When my mother stands at his side, preparing his tools, I feel no need to whimper or fight against my restraints. They want the soldier that was taken from them seven years ago, the perfect weapon. I didn’t understand before, lacking the strength to see it, but I see now. I will let them have what they want, I will play along and let them mold me into yet another version of myself. One I can add to my collection of failed pet-projects, one I will become so good at impersonating that they won’t know what hit them when I turn on them, too.

I am nothing, belonging to neither side of this war, but I’ll let them think they’ve won.

I’ll become their perfect weapon, so perfect that the next time I fight them, there will be no question left as to who is the strongest.

I will be patient, I will learn whatever they offer to teach me, and I will make them all pay.

My parents don’t taunt me this time.

Not when I stay as silent as a ghost while my father hurts me.

Instead, my mother eventually hums in satisfaction and my father sets down his tools with a loud clunk. “There she is. Welcome back, Malia. I’m glad to see you’re finally ready to get back on track. Your training starts tomorrow, you’re free to heal any lingering aches if you can in the meantime. Sleep tight.”

They take off my restraints for the first time in a year, but I don’t attempt to move until I’m alone.

I know this will hurt.

It must when the dull spikes have basically become a part of my backside over the last year, imbedding themselves deeper and deeper into my flesh the more I writhed in pain. A part of me doesn’t want to try and get up at all, but I have to do it and be ready to face my father in the morning. This is what I wanted; to get out of this hellhole. Now I’m so close to getting it, all I have to do is tear my blistered, raw skin off this chair of nightmares and heal any wound or scar that’ll present me with lasting aches.

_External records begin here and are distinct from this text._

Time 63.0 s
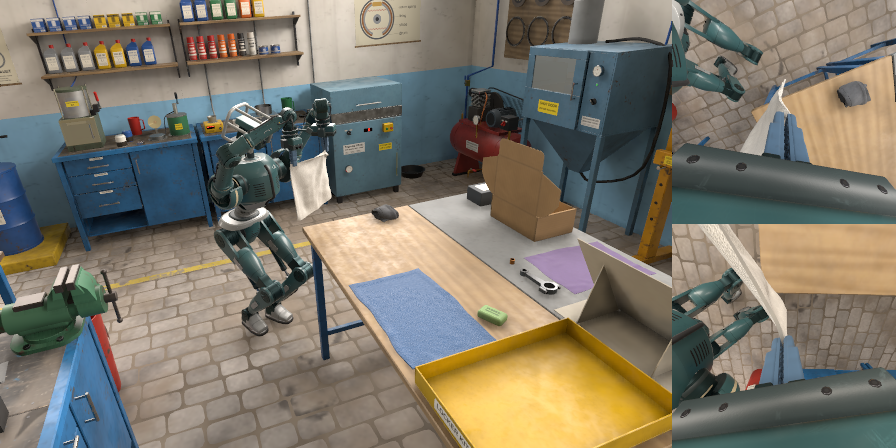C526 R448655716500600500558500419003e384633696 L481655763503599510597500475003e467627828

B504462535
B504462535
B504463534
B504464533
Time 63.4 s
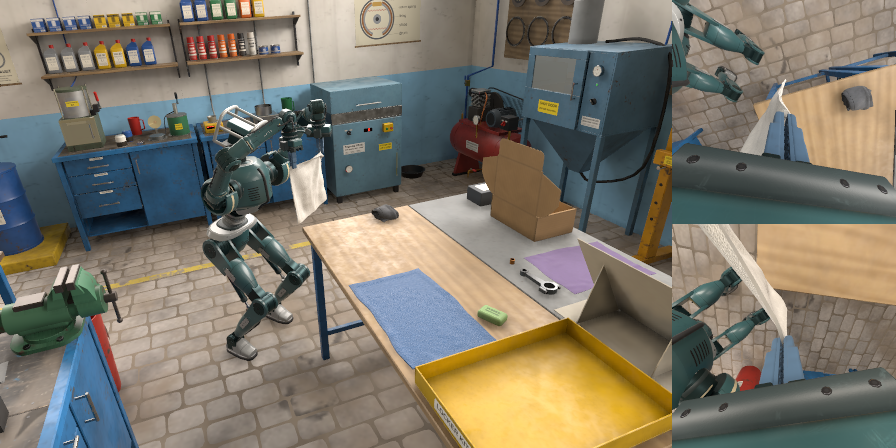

In a slow motion, I turn my head and finally glance at the hand that’d been assaulted by the liquid for over a year straight.

The skin looks weathered a little irritated, but there’s nothing more to it.

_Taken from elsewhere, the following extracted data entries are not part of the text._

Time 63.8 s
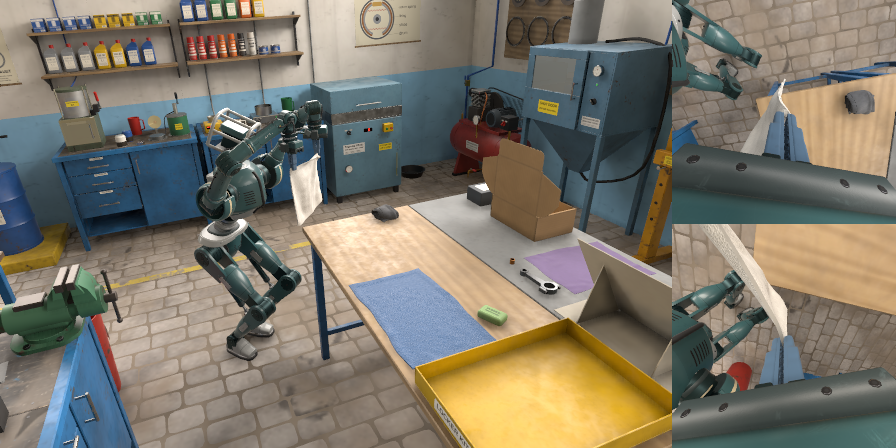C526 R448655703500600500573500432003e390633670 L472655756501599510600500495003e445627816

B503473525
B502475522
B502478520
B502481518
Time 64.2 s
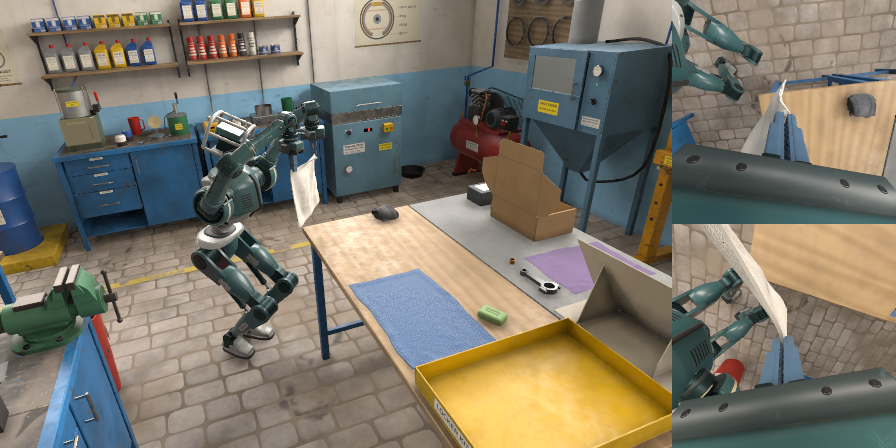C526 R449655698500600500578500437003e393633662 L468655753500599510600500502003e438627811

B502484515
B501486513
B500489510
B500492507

I tear my gaze away and look at my other hand to find my index finger still sticking out at a weird angle. So I guess they healed nothing of all the things they’ve done to me. My shredded Arcane uniform and the scars peeking out from beneath the scraps are further proof.

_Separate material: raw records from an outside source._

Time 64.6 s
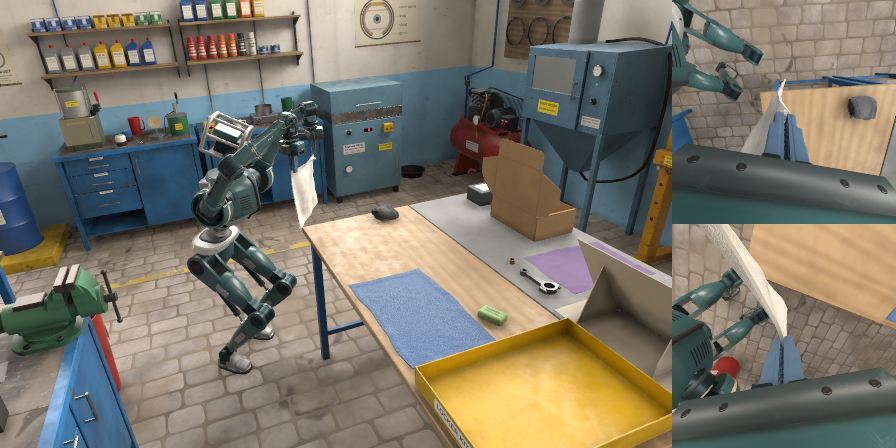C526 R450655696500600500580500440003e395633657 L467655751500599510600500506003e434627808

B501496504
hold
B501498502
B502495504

A lump forms in my throat, and it’s then that I take stock of the water and food lying near the entrance of the cell.

I just have to get up first.

With gritted teeth, I move my arms to grip the sides of my chair.

Every weakened muscle groans at the movement, making my eyes water.

What have they done to me? I’m shaking by the time I’m sitting upright but don’t allow myself to stop. A muffled scream locked behind closed lips, I swing my legs off the side and land feet-first on the floor. Before I can declare it a victory, I collapse on all fours and barely catch myself before I face-plant.

I crawl towards my food, easing into the motions slowly until I can feel some of the stiffness alleviate.

Good.

This is good.

When I stuff my face with the first warm meal in over a year, I nearly throw up in the aftermath.

It’s too much, yet not enough after living off of stale rations I barely remember chewing.

Once I’m done, all I want to do is pass out right there and then.

If only I didn’t have to worry about my parents finding me in a compromising position that’ll make them think I’m not strong enough to be out of this cave yet.

No.

I massage my limbs slowly, leaning against a wall, and map all the aches and twinges of pain. Everything that could prove an inconvenience, I heal, but I refuse to touch the other ugly scars marring my skin. Not because I can’t but because I want to look every bit the monster that I need to become. My ravaged skin serves as the reminder that I need.